Besides, the market for oncology, diabetes, cardio-vascular and anti-retroviral drugs, which are the most preferred therapeutic areas of multinationals, are growing significantly here. "The domestic market in India is fairly significant and has also been growing at a fast clip. I think most companies would need to factor India in their plans. Over a period of time, the value of the overall Indian market will assume higher significance," says Utkarsh Palnitkar, partner and national head (life sciences practice), KPMG in India.
Some also argue that the issue of patent protection is unlikely to impact investments in India because patented drugs being sold by foreign firms in India are mostly imported. According to senior counsel and director of Lawyers Collective Anand Grover, foreign pharmaceutical companies had not invested on real invention in India for over a decade. Grover, who also represented Cancer Patients Aid Association in the Supreme Court recently against Novartis in the famous Glivec patent protection case, says: "Since 2000, all multinational pharmaceutical companies started disinvesting in India. Most companies no longer produce in India -they import the drugs. So this threat of not investing on R&D in India does not hold".

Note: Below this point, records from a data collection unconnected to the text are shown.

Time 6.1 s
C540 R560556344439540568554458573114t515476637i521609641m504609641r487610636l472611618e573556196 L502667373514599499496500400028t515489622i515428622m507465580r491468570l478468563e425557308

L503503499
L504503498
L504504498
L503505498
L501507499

The primary investments undertaken by multinationals in such cases are on marketing and promotion. However, if a company is successful in securing a patent in India, the returns are high with almost the entire market available to the patent holder. The profitability from such drugs also far outweighs the risk involved in litigation. No wonder then, the share of multinationals in total pharmaceutical market has grown steadily to around 30 per cent now from 21 per cent in 2007, industry data shows.
When asked whether the recent developments can impact investments by multinationals in India, Palnitkar says: "I think the India opportunity is significant and has many dimensions, such as the market potential, talent pool for research and the like. Perhaps in the medium term there may be a rethink on strategy. However, I do not think it will have a long-term impact." He adds that "companies will have to devise ways and means of engaging with all stakeholders. Being sensitive to pricing in India is an imperative that cannot be ignored. An India-specific strategy will have to emerge in terms of addressing price sensitivity and taking into account volumes."

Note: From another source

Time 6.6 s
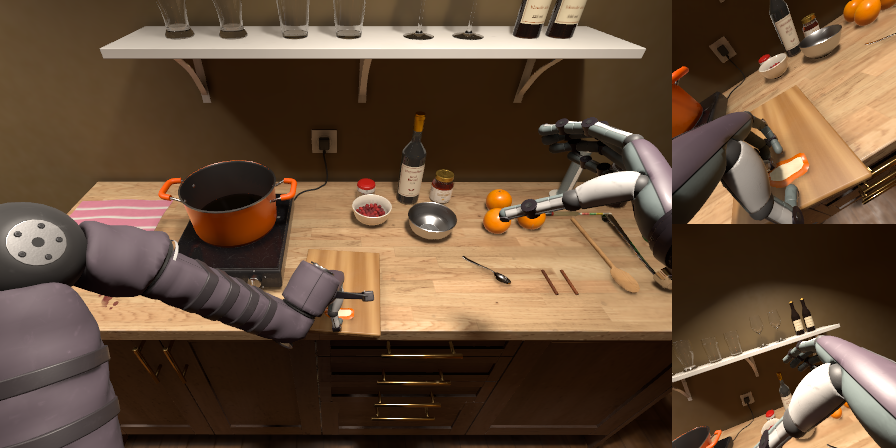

But even that may not be as easy as it appears. Many believe that after the recent hue and cry internationally, following the recent developments on Glivec, invocation of compulsory licence on Nexavar and more recently Merck's allegation against Glenmark of patent infringement of Januvia, prices of medicines in India are being seen as reference pricing by many other nations. "Such a thing may impact multinationals in a bigger way," says Praful Bohra, senior research analyst, Nirmal Bang. According to Bohra, with all developing countries eyeing India for benchmark pricing, multinationals are under the threat that their moves in India may also have to be replicated in other emerging and even in developed economies.
Even companies like Novartis have not completely turned away from the India market. Novartis has maintained that it will continue to file for patents and launch new products in India. "Products are launched in any country depending on market profile including unmet medical need. We would continue to consider these factors when launching products, including patented products, in India," Novartis India Vice-chairman and Managing Director Ranjit Shahani says. He adds that the company currently has more than 1100 patent applications for all kinds of inventions pending in India.